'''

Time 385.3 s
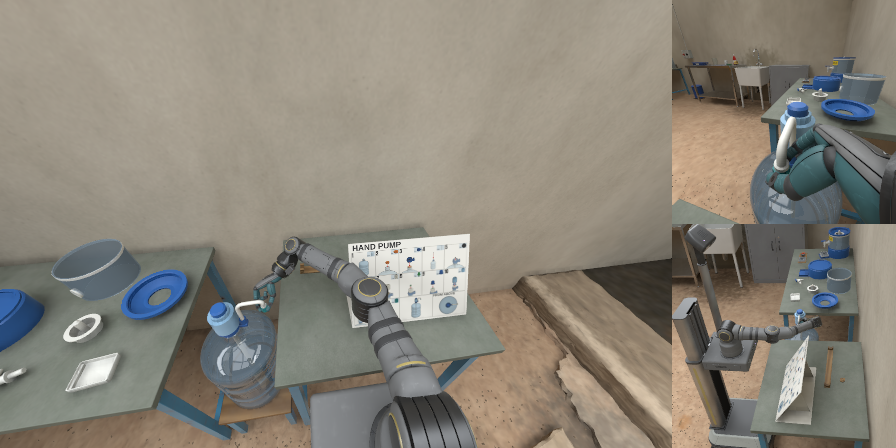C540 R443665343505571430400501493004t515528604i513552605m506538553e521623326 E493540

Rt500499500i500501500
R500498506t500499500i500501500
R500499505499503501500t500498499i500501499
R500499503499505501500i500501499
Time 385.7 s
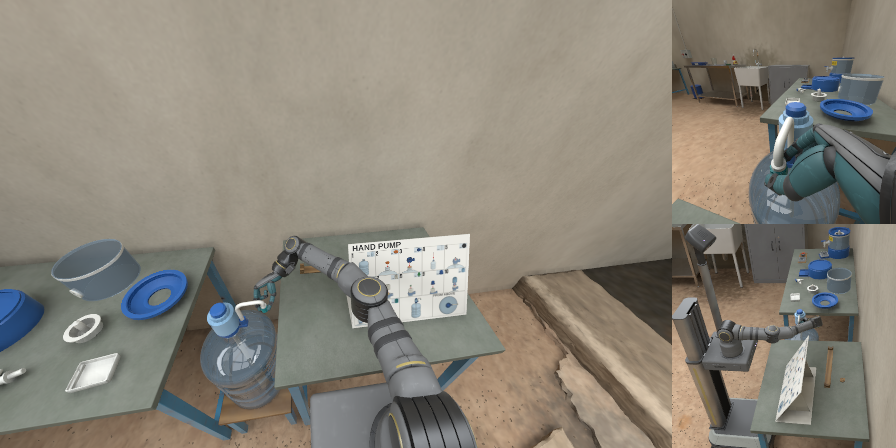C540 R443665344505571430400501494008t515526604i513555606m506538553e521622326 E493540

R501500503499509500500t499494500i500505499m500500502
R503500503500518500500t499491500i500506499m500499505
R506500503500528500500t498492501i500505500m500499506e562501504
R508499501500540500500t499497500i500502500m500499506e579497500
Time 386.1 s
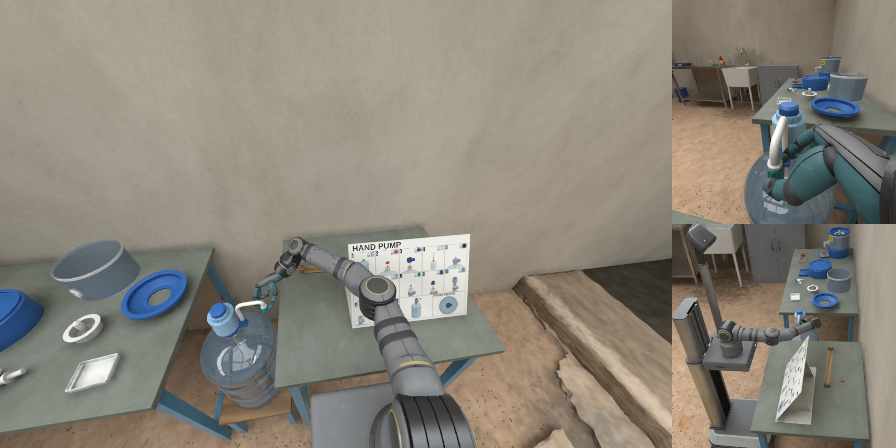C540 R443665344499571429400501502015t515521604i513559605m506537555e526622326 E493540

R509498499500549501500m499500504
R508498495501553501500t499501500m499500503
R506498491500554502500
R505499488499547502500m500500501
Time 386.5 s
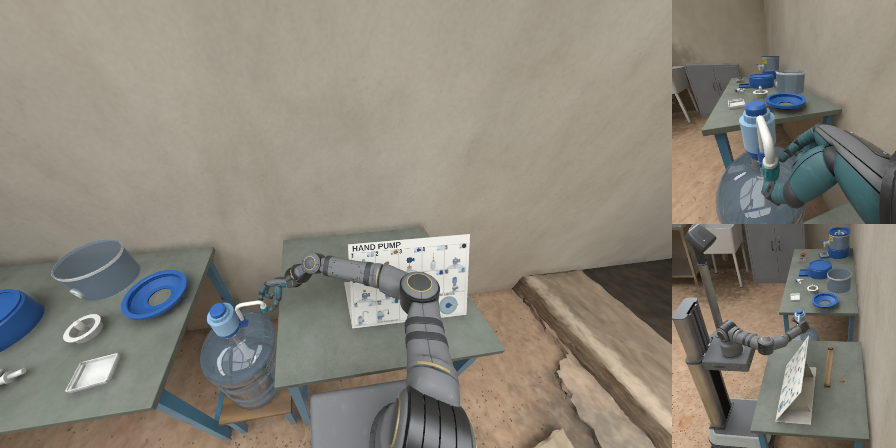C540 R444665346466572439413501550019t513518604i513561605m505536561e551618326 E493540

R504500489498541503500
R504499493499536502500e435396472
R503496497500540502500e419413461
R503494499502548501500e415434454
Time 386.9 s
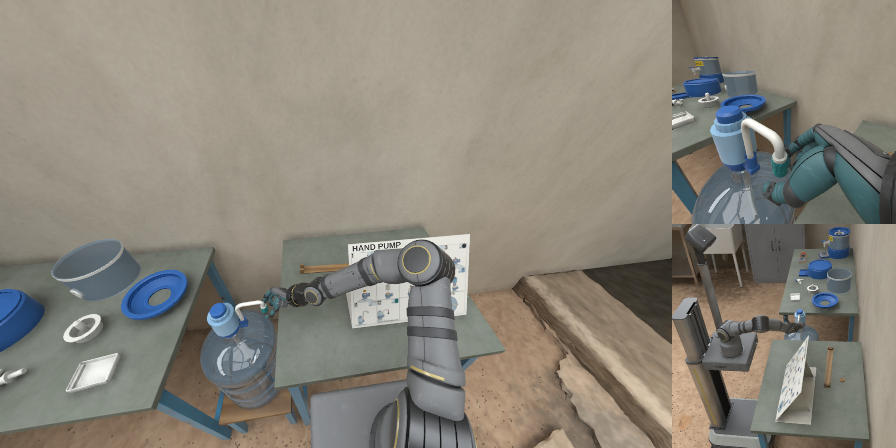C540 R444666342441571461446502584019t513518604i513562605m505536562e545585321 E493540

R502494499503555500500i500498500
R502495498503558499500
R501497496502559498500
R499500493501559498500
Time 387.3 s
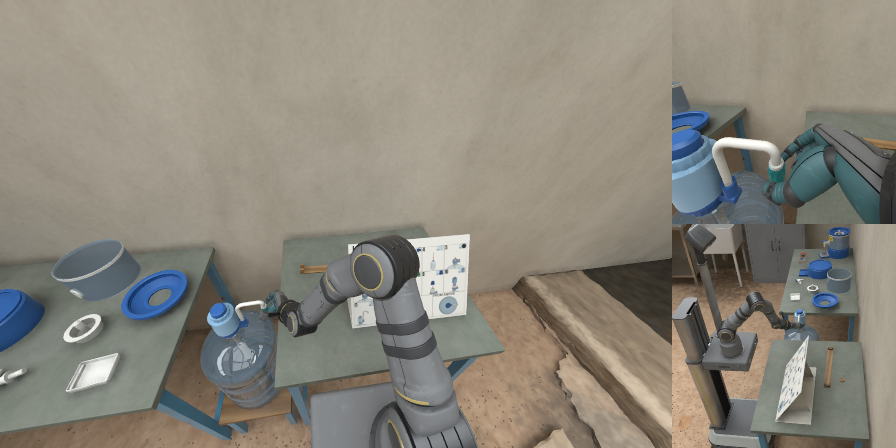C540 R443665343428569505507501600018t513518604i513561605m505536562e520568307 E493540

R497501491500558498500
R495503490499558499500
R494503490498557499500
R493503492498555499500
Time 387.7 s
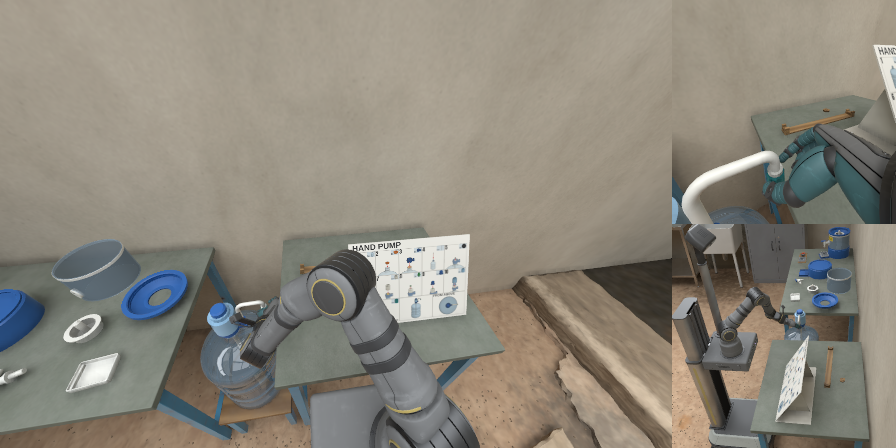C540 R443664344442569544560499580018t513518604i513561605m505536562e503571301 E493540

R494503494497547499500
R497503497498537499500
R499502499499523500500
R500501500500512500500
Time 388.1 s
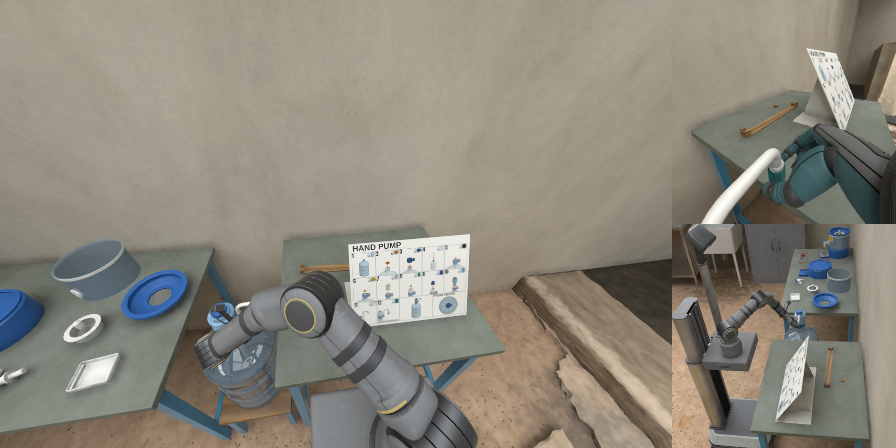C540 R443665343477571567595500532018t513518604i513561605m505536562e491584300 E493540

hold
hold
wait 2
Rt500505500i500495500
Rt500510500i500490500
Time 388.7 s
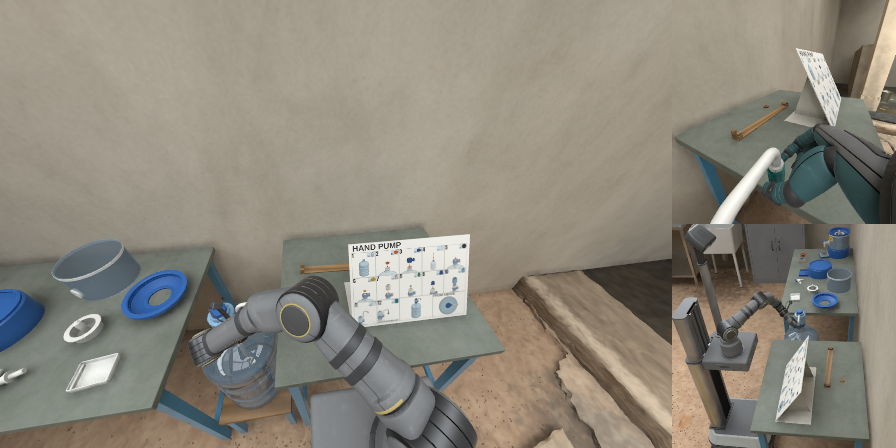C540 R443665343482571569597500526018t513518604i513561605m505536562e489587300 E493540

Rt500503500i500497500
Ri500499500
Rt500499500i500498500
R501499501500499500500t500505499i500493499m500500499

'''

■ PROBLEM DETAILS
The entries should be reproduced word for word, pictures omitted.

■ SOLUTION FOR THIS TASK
Time 385.3 s
C540 R443665343505571430400501493004t515528604i513552605m506538553e521623326 E493540

Rt500499500i500501500
R500498506t500499500i500501500
R500499505499503501500t500498499i500501499
R500499503499505501500i500501499
Time 385.7 s
C540 R443665344505571430400501494008t515526604i513555606m506538553e521622326 E493540

R501500503499509500500t499494500i500505499m500500502
R503500503500518500500t499491500i500506499m500499505
R506500503500528500500t498492501i500505500m500499506e562501504
R508499501500540500500t499497500i500502500m500499506e579497500
Time 386.1 s
C540 R443665344499571429400501502015t515521604i513559605m506537555e526622326 E493540

R509498499500549501500m499500504
R508498495501553501500t499501500m499500503
R506498491500554502500
R505499488499547502500m500500501
Time 386.5 s
C540 R444665346466572439413501550019t513518604i513561605m505536561e551618326 E493540

R504500489498541503500
R504499493499536502500e435396472
R503496497500540502500e419413461
R503494499502548501500e415434454
Time 386.9 s
C540 R444666342441571461446502584019t513518604i513562605m505536562e545585321 E493540

R502494499503555500500i500498500
R502495498503558499500
R501497496502559498500
R499500493501559498500
Time 387.3 s
C540 R443665343428569505507501600018t513518604i513561605m505536562e520568307 E493540

R497501491500558498500
R495503490499558499500
R494503490498557499500
R493503492498555499500
Time 387.7 s
C540 R443664344442569544560499580018t513518604i513561605m505536562e503571301 E493540

R494503494497547499500
R497503497498537499500
R499502499499523500500
R500501500500512500500
Time 388.1 s
C540 R443665343477571567595500532018t513518604i513561605m505536562e491584300 E493540

hold
hold
wait 2
Rt500505500i500495500
Rt500510500i500490500
Time 388.7 s
C540 R443665343482571569597500526018t513518604i513561605m505536562e489587300 E493540

Rt500503500i500497500
Ri500499500
Rt500499500i500498500
R501499501500499500500t500505499i500493499m500500499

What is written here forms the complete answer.